Presiden Prabowo Subianto melantik Sudaryono sebagai Kepala Badan Gizi Nasional (BGN) di Istana Negara, Jakarta, Rabu (22/7/2026). Foto: Antara

JAKARTA – Presiden Prabowo Subianto resmi melantik Sudaryono sebagai Kepala Badan Gizi Nasional (BGN) di Istana Negara, Jakarta, Rabu (22/7/2026). Pelantikan tersebut dilakukan setelah Presiden menerbitkan Keputusan Presiden (Keppres) Nomor 78P Tahun 2026 tentang Pemberhentian dan Pengangkatan Kepala BGN yang ditandatangani pada 22 Juli 2026.

Dengan pelantikan tersebut, Sudaryono resmi menggantikan Nanik S. Deyang yang sebelumnya mengundurkan diri dari jabatan Kepala BGN pada Rabu pagi.

Prosesi pelantikan dipimpin langsung oleh Presiden Prabowo dengan pengambilan sumpah jabatan di hadapan para pejabat negara.

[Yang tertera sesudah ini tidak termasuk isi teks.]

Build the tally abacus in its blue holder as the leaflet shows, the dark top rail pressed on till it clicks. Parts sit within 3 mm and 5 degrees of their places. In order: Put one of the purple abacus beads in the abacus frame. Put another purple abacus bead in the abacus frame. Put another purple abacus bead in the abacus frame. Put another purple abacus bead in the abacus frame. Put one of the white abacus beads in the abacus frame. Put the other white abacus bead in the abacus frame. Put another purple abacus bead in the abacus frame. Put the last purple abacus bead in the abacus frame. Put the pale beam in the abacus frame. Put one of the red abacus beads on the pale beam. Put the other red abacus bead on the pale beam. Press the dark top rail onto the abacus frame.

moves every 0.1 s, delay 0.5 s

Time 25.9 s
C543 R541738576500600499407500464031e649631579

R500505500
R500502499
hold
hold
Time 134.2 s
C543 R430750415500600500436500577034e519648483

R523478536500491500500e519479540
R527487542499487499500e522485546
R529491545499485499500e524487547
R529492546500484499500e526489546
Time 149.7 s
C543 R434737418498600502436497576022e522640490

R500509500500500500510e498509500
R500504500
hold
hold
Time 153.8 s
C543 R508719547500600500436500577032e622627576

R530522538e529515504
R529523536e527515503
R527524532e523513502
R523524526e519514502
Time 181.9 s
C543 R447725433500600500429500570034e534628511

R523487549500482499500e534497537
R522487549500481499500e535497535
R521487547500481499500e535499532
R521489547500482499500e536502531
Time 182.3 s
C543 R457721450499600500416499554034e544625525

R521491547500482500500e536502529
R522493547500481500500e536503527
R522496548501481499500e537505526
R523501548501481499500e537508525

Dalam sumpah jabatannya, Sudaryono menyatakan akan setia kepada Undang-Undang Dasar Negara Republik Indonesia Tahun 1945 serta menjalankan seluruh peraturan perundang-undangan dengan sebaik-baiknya demi pengabdian kepada bangsa dan negara.

Usai pengambilan sumpah, Sudaryono menandatangani berita acara pelantikan yang turut ditandatangani Presiden Prabowo. Kepala Negara kemudian memberikan ucapan selamat kepada Sudaryono beserta keluarganya, diikuti para pejabat negara yang hadir dalam acara tersebut.

Pelantikan Kepala BGN turut dihadiri sejumlah menteri dan pimpinan lembaga negara, di antaranya Menteri Koordinator Bidang Pangan Zulkifli Hasan, Menteri Koordinator Bidang Pembangunan Manusia dan Kebudayaan Pratikno, Menteri Koordinator Bidang Politik dan Keamanan Djamari Chaniago, serta Ketua MPR RI Ahmad Muzani.

Sebelumnya, Menteri Sekretaris Negara Prasetyo Hadi mengumumkan bahwa Presiden Prabowo menunjuk Sudaryono sebagai Kepala BGN definitif.

Menurut Prasetyo, Sudaryono juga akan melepas jabatannya sebagai Wakil Menteri Pertanian (Wamentan) sehingga tidak merangkap jabatan.

Prasetyo menjelaskan, Presiden memilih Sudaryono karena sejak awal terlibat dalam penyusunan konsep hingga pembahasan teknis Program Makan Bergizi Gratis (MBG).

Pengalaman tersebut dinilai menjadi modal penting untuk memastikan keberlanjutan pelaksanaan program prioritas pemerintah tersebut.

“Sejak awal mengikuti konsep dari dilahirkannya Program Makan Bergizi Gratis ini, beliau juga bersama-sama kami berdiskusi dan menggagas bagaimana teknis pelaksanaan program tersebut,” ujar Prasetyo.

Selain itu, pengalaman Sudaryono sebagai Wakil Menteri Pertanian dinilai menjadi nilai tambah karena pelaksanaan Program MBG sangat berkaitan dengan ketersediaan bahan pangan.

Pemerintah meyakini pengalaman tersebut akan memperkuat koordinasi antara sektor pertanian dan pelaksanaan program gizi nasional agar berjalan lebih efektif.